Family pressure plays key role in quitting smoking, says study

Published June 4, 2020
The most common motivation for quitting smoking was found to be personal desire to improve health (71.6 per cent) and family’s persuasion and pressure (31.1pc). — Dawn/File
The most common motivation for quitting smoking was found to be personal desire to improve health (71.6 per cent) and family’s persuasion and pressure (31.1pc). — Dawn/File

KARACHI: Family persuasion and pressure are the most important influences contributing to smoking cessation along with one’s personal concerns for health, shows a recent survey of former smokers.

Titled What Motivates Smoking Cessation?, the study of lower-middle income country is conducted at the Aga Khan University (AKU) under the supervision of Dr Javaid Khan, senior chest physician at the AKU hospital.

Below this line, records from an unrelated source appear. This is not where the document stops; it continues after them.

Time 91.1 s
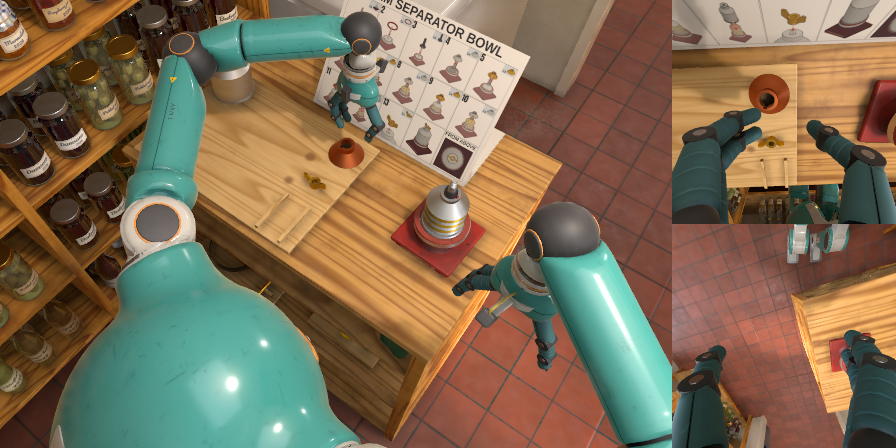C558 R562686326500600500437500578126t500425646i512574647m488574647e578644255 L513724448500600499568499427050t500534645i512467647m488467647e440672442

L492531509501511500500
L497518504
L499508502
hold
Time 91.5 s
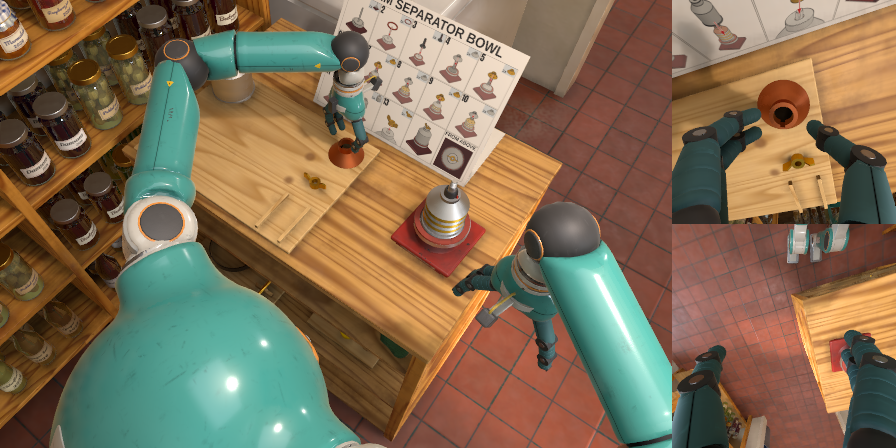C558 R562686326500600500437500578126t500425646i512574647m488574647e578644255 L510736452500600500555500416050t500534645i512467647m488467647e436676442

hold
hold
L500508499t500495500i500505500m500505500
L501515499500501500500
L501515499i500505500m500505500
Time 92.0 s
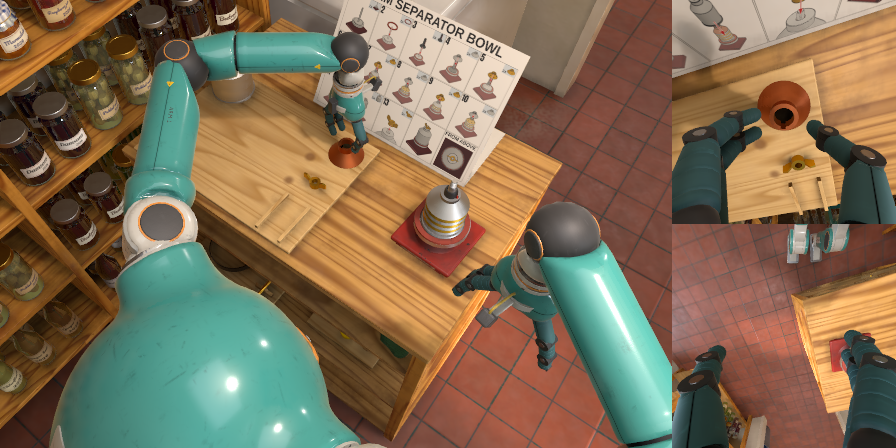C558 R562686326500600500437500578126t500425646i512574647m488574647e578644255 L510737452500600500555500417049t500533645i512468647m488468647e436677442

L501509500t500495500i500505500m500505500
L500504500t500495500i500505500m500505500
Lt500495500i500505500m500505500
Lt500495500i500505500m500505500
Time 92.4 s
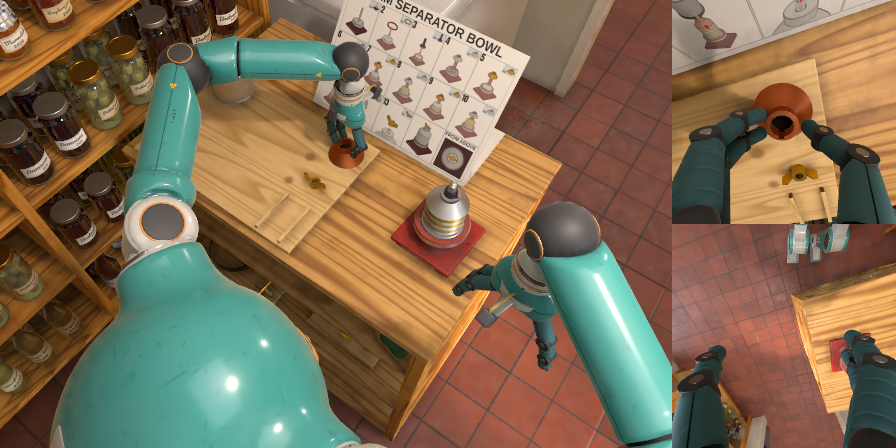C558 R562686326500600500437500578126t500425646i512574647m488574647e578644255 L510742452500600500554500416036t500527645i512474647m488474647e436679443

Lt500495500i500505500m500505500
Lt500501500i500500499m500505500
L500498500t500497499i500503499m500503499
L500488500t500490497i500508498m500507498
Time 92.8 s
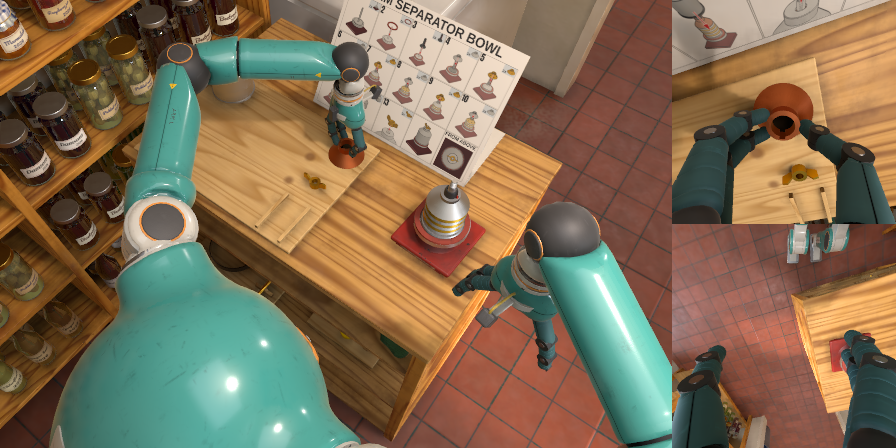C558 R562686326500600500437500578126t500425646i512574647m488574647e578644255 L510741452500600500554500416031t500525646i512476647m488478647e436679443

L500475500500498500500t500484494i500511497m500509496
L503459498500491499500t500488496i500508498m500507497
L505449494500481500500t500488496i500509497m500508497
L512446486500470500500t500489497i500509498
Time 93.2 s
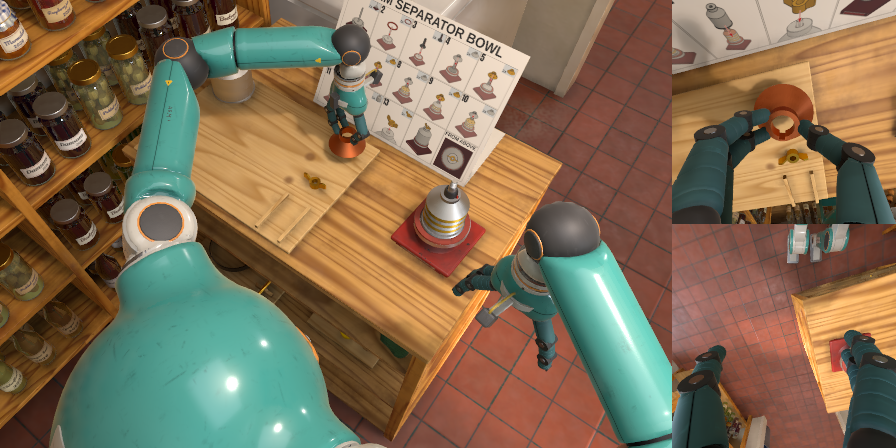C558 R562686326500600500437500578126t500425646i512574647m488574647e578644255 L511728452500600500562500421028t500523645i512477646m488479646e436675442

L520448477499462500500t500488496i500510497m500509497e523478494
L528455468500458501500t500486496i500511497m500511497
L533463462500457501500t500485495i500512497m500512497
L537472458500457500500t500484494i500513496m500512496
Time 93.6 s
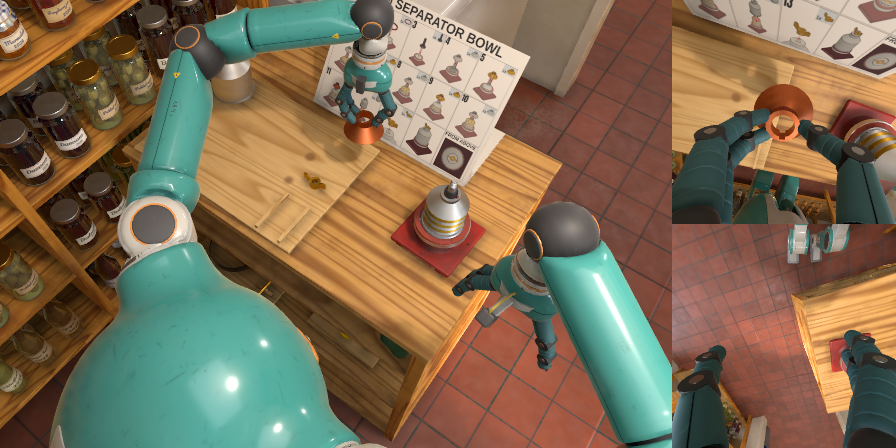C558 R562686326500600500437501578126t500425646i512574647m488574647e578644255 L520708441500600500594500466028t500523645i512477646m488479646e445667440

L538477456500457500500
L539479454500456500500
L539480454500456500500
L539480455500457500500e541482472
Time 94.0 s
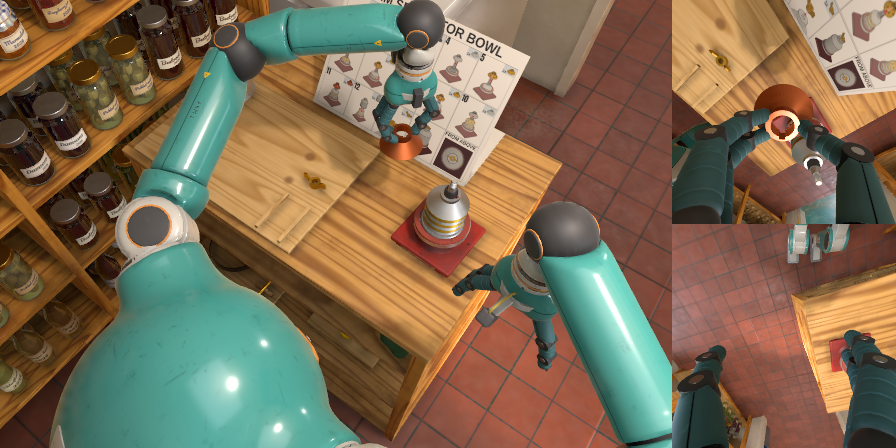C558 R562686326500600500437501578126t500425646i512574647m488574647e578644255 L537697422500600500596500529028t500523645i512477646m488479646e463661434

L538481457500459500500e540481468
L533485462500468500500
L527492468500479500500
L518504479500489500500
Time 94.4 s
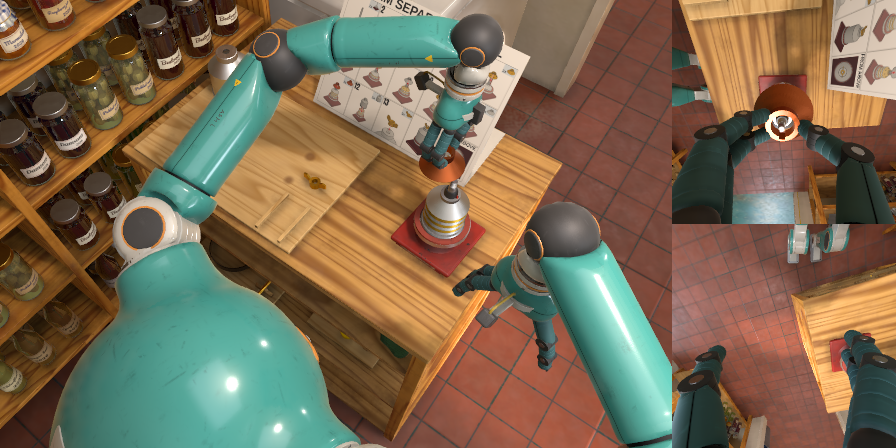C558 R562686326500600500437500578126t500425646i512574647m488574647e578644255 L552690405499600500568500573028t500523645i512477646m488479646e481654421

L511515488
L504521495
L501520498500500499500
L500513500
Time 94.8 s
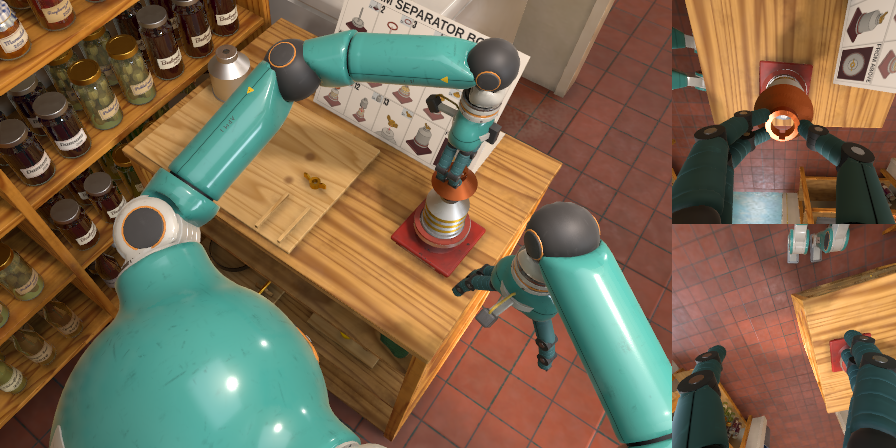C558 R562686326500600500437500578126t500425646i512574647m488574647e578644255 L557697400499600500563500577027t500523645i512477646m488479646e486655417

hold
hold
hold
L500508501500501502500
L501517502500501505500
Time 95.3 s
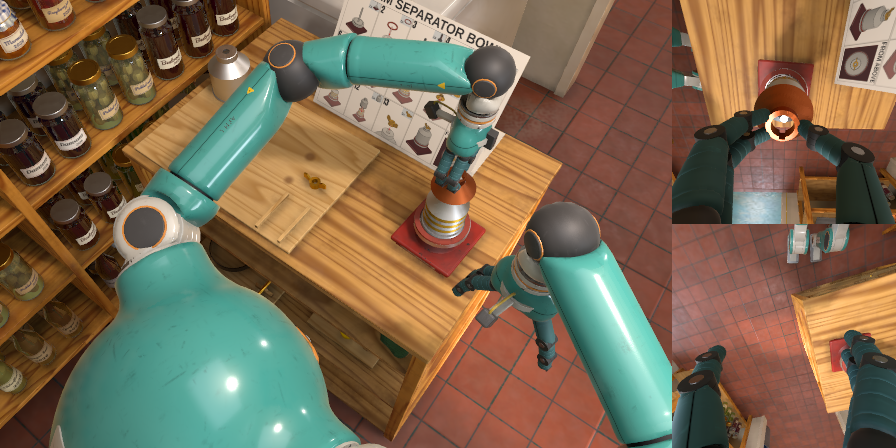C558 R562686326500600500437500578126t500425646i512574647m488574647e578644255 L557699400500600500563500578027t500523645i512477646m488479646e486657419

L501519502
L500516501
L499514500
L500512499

The 190 survey participants comprised patient attendants at three tertiary care hospitals, AKU hospital, Liaquat National Hospital and Jinnah Postgraduate Medical Centre. Majority of them were men, half of them married.

The most common motivation for quitting smoking was found to be personal desire to improve health (71.6 per cent) and family’s persuasion and pressure (31.1pc).

These were followed by reasons such as one’s doctor’s persuasion to quit (11.1pc) and to save money (15.3pc).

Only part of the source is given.